On Wednesday, the Allen Institute for AI (AI2) unveiled an update to its 7 billion-parameter model, OLMo 1.7-7B. This enhanced version leverages a more extensive and varied Dolma dataset, along with an advanced training process.
Originally introduced in February, OLMo is positioned as a “truly open-source, state-of-the-art large language model,” complete with comprehensive pretraining data, training code, model weights, and evaluation metrics.
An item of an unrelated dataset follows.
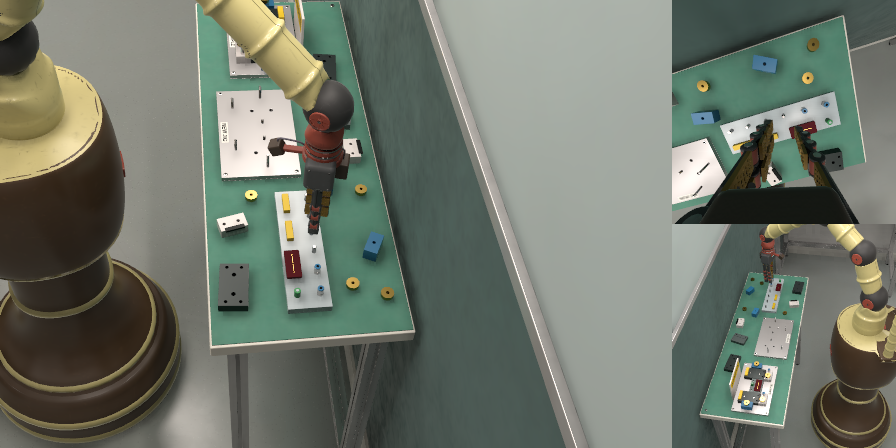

The latest update enables OLMo 1.7-7B to support a longer context length, expanding from 2,048 to 4,096 tokens, resulting in improved performance due to refined training techniques and architectural enhancements. The Dolma 1.7 dataset includes an impressive 2.3 trillion tokens sourced from diverse materials—ranging from Dolma CC and Refined Web to StarCoder, C4, Stack Exchange, OpenWebMath, Project Gutenberg, and Wikipedia.
Previously reliant on Dolma 1.5, which primarily utilized web data, the new Dolma 1.7 enhances the model’s ability to handle tasks requiring specialized knowledge, intricate reasoning, and coding by diversifying the data sources. AI2 implemented better deduplication methods to ensure content quality, removing documents with a duplication score exceeding a predetermined threshold, calculated from paragraph-level duplication scores.
Dolma 1.7 also introduces a refined quality filtering system. A FastText classifier evaluates documents based on their quality, distinguishing well-structured content from lower-quality material. High-quality sources include Wikipedia, Small Web RSS feeds, and Semantic Scholar, while low-quality documents comprise adult content and misinformation sites. This classifier was trained on approximately 25 GB of data.
Additionally, OLMo 1.7 employs a two-stage training curriculum. Initially, researchers train the model from the ground up. In the second stage, the model is further trained with a curated subset of Dolma 1.7, utilizing an additional 50 billion tokens while gradually reducing the learning rate to zero. The curated high-quality subset is formed by including all possible Wikipedia, OpenWebMath, and Flan data, excluding certain sources, and balancing the proportions of remaining datasets.
AI2 asserts that these enhancements allow OLMo 1.7-7B to surpass both Llama 2-7B in the Massive Multitask Language Understanding (MMLU) benchmark and Llama-2-13B on the GSM8K dataset.
The updated OLMo model is licensed under Apache 2.0, while Dolma 1.7 is available under ODC-BY. Both are accessible on Hugging Face now.